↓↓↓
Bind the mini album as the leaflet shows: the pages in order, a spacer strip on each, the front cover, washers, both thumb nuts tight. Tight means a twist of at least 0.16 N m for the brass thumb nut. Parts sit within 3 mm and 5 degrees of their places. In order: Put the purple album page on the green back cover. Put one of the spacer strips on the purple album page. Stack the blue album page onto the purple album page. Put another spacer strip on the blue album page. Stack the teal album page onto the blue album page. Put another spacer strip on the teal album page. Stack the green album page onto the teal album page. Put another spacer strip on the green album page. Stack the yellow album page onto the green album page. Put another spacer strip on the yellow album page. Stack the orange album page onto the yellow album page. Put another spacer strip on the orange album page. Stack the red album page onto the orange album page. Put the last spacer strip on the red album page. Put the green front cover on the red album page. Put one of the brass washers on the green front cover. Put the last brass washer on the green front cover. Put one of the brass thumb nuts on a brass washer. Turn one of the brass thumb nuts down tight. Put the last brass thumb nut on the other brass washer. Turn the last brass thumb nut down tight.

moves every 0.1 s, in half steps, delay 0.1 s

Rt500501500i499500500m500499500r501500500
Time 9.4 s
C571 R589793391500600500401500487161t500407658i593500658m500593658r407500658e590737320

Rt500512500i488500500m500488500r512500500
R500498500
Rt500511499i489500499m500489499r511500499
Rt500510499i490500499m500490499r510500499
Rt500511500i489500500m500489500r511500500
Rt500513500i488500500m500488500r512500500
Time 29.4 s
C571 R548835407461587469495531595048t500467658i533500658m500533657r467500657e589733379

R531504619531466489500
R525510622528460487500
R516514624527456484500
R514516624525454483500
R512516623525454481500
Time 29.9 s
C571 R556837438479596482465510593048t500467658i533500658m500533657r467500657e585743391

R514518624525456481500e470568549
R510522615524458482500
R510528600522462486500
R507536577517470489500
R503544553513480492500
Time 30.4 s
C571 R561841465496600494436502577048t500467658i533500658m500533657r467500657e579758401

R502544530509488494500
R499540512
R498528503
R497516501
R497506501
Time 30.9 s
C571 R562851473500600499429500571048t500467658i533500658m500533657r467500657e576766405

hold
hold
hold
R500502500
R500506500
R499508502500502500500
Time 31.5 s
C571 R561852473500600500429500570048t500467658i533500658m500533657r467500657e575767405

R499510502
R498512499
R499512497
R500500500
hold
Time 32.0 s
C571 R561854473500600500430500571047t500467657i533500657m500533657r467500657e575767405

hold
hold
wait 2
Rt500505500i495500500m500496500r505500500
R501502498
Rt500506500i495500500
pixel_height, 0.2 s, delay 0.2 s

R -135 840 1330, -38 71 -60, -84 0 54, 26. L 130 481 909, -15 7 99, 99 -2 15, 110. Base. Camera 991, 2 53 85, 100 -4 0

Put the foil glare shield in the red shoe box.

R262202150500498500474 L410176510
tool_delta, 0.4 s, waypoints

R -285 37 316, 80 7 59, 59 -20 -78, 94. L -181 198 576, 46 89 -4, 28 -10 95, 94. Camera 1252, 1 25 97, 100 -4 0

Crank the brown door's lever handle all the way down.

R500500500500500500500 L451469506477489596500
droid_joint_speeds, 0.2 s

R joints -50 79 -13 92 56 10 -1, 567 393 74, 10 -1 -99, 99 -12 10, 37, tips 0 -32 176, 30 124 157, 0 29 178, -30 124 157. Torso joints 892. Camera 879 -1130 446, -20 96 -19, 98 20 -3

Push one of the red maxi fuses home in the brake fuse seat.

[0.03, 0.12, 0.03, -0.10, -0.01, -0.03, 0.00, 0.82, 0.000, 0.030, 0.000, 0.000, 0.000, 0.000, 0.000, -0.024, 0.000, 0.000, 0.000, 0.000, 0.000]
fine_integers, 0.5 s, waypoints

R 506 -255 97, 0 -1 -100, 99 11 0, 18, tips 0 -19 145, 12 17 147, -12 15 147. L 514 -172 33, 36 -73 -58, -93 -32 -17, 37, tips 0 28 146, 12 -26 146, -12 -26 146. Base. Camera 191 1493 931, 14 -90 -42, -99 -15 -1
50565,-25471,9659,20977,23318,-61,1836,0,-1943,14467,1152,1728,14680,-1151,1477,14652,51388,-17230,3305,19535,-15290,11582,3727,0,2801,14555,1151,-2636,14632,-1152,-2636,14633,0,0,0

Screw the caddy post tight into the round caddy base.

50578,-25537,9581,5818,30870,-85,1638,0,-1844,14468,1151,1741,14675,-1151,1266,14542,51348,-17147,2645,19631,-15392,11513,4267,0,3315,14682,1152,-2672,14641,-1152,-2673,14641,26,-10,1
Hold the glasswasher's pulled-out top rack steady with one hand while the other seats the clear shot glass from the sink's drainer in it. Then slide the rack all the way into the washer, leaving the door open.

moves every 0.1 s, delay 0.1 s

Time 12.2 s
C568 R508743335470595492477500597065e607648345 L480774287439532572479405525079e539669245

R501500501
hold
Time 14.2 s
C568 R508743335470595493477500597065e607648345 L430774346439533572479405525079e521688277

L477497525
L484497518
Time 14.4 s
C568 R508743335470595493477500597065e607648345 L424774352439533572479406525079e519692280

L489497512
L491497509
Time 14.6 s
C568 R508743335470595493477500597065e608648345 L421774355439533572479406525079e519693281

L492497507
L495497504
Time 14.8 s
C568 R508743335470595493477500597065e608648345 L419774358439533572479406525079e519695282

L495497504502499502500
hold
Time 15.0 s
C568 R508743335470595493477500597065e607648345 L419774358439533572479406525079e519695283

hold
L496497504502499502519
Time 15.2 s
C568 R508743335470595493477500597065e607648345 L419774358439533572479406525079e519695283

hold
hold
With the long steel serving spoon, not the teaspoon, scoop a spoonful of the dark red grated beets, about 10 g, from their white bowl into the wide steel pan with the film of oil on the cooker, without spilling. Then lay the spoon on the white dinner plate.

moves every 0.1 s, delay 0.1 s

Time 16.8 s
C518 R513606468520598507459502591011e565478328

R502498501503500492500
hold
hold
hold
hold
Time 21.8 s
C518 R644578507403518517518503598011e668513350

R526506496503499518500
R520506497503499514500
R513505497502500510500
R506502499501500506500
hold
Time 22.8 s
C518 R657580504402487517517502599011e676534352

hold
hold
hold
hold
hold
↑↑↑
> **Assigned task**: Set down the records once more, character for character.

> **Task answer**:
Bind the mini album as the leaflet shows: the pages in order, a spacer strip on each, the front cover, washers, both thumb nuts tight. Tight means a twist of at least 0.16 N m for the brass thumb nut. Parts sit within 3 mm and 5 degrees of their places. In order: Put the purple album page on the green back cover. Put one of the spacer strips on the purple album page. Stack the blue album page onto the purple album page. Put another spacer strip on the blue album page. Stack the teal album page onto the blue album page. Put another spacer strip on the teal album page. Stack the green album page onto the teal album page. Put another spacer strip on the green album page. Stack the yellow album page onto the green album page. Put another spacer strip on the yellow album page. Stack the orange album page onto the yellow album page. Put another spacer strip on the orange album page. Stack the red album page onto the orange album page. Put the last spacer strip on the red album page. Put the green front cover on the red album page. Put one of the brass washers on the green front cover. Put the last brass washer on the green front cover. Put one of the brass thumb nuts on a brass washer. Turn one of the brass thumb nuts down tight. Put the last brass thumb nut on the other brass washer. Turn the last brass thumb nut down tight.

moves every 0.1 s, in half steps, delay 0.1 s

Rt500501500i499500500m500499500r501500500
Time 9.4 s
C571 R589793391500600500401500487161t500407658i593500658m500593658r407500658e590737320

Rt500512500i488500500m500488500r512500500
R500498500
Rt500511499i489500499m500489499r511500499
Rt500510499i490500499m500490499r510500499
Rt500511500i489500500m500489500r511500500
Rt500513500i488500500m500488500r512500500
Time 29.4 s
C571 R548835407461587469495531595048t500467658i533500658m500533657r467500657e589733379

R531504619531466489500
R525510622528460487500
R516514624527456484500
R514516624525454483500
R512516623525454481500
Time 29.9 s
C571 R556837438479596482465510593048t500467658i533500658m500533657r467500657e585743391

R514518624525456481500e470568549
R510522615524458482500
R510528600522462486500
R507536577517470489500
R503544553513480492500
Time 30.4 s
C571 R561841465496600494436502577048t500467658i533500658m500533657r467500657e579758401

R502544530509488494500
R499540512
R498528503
R497516501
R497506501
Time 30.9 s
C571 R562851473500600499429500571048t500467658i533500658m500533657r467500657e576766405

hold
hold
hold
R500502500
R500506500
R499508502500502500500
Time 31.5 s
C571 R561852473500600500429500570048t500467658i533500658m500533657r467500657e575767405

R499510502
R498512499
R499512497
R500500500
hold
Time 32.0 s
C571 R561854473500600500430500571047t500467657i533500657m500533657r467500657e575767405

hold
hold
wait 2
Rt500505500i495500500m500496500r505500500
R501502498
Rt500506500i495500500
pixel_height, 0.2 s, delay 0.2 s

R -135 840 1330, -38 71 -60, -84 0 54, 26. L 130 481 909, -15 7 99, 99 -2 15, 110. Base. Camera 991, 2 53 85, 100 -4 0

Put the foil glare shield in the red shoe box.

R262202150500498500474 L410176510
tool_delta, 0.4 s, waypoints

R -285 37 316, 80 7 59, 59 -20 -78, 94. L -181 198 576, 46 89 -4, 28 -10 95, 94. Camera 1252, 1 25 97, 100 -4 0

Crank the brown door's lever handle all the way down.

R500500500500500500500 L451469506477489596500
droid_joint_speeds, 0.2 s

R joints -50 79 -13 92 56 10 -1, 567 393 74, 10 -1 -99, 99 -12 10, 37, tips 0 -32 176, 30 124 157, 0 29 178, -30 124 157. Torso joints 892. Camera 879 -1130 446, -20 96 -19, 98 20 -3

Push one of the red maxi fuses home in the brake fuse seat.

[0.03, 0.12, 0.03, -0.10, -0.01, -0.03, 0.00, 0.82, 0.000, 0.030, 0.000, 0.000, 0.000, 0.000, 0.000, -0.024, 0.000, 0.000, 0.000, 0.000, 0.000]
fine_integers, 0.5 s, waypoints

R 506 -255 97, 0 -1 -100, 99 11 0, 18, tips 0 -19 145, 12 17 147, -12 15 147. L 514 -172 33, 36 -73 -58, -93 -32 -17, 37, tips 0 28 146, 12 -26 146, -12 -26 146. Base. Camera 191 1493 931, 14 -90 -42, -99 -15 -1
50565,-25471,9659,20977,23318,-61,1836,0,-1943,14467,1152,1728,14680,-1151,1477,14652,51388,-17230,3305,19535,-15290,11582,3727,0,2801,14555,1151,-2636,14632,-1152,-2636,14633,0,0,0

Screw the caddy post tight into the round caddy base.

50578,-25537,9581,5818,30870,-85,1638,0,-1844,14468,1151,1741,14675,-1151,1266,14542,51348,-17147,2645,19631,-15392,11513,4267,0,3315,14682,1152,-2672,14641,-1152,-2673,14641,26,-10,1
Hold the glasswasher's pulled-out top rack steady with one hand while the other seats the clear shot glass from the sink's drainer in it. Then slide the rack all the way into the washer, leaving the door open.

moves every 0.1 s, delay 0.1 s

Time 12.2 s
C568 R508743335470595492477500597065e607648345 L480774287439532572479405525079e539669245

R501500501
hold
Time 14.2 s
C568 R508743335470595493477500597065e607648345 L430774346439533572479405525079e521688277

L477497525
L484497518
Time 14.4 s
C568 R508743335470595493477500597065e607648345 L424774352439533572479406525079e519692280

L489497512
L491497509
Time 14.6 s
C568 R508743335470595493477500597065e608648345 L421774355439533572479406525079e519693281

L492497507
L495497504
Time 14.8 s
C568 R508743335470595493477500597065e608648345 L419774358439533572479406525079e519695282

L495497504502499502500
hold
Time 15.0 s
C568 R508743335470595493477500597065e607648345 L419774358439533572479406525079e519695283

hold
L496497504502499502519
Time 15.2 s
C568 R508743335470595493477500597065e607648345 L419774358439533572479406525079e519695283

hold
hold
With the long steel serving spoon, not the teaspoon, scoop a spoonful of the dark red grated beets, about 10 g, from their white bowl into the wide steel pan with the film of oil on the cooker, without spilling. Then lay the spoon on the white dinner plate.

moves every 0.1 s, delay 0.1 s

Time 16.8 s
C518 R513606468520598507459502591011e565478328

R502498501503500492500
hold
hold
hold
hold
Time 21.8 s
C518 R644578507403518517518503598011e668513350

R526506496503499518500
R520506497503499514500
R513505497502500510500
R506502499501500506500
hold
Time 22.8 s
C518 R657580504402487517517502599011e676534352

hold
hold
hold
hold
hold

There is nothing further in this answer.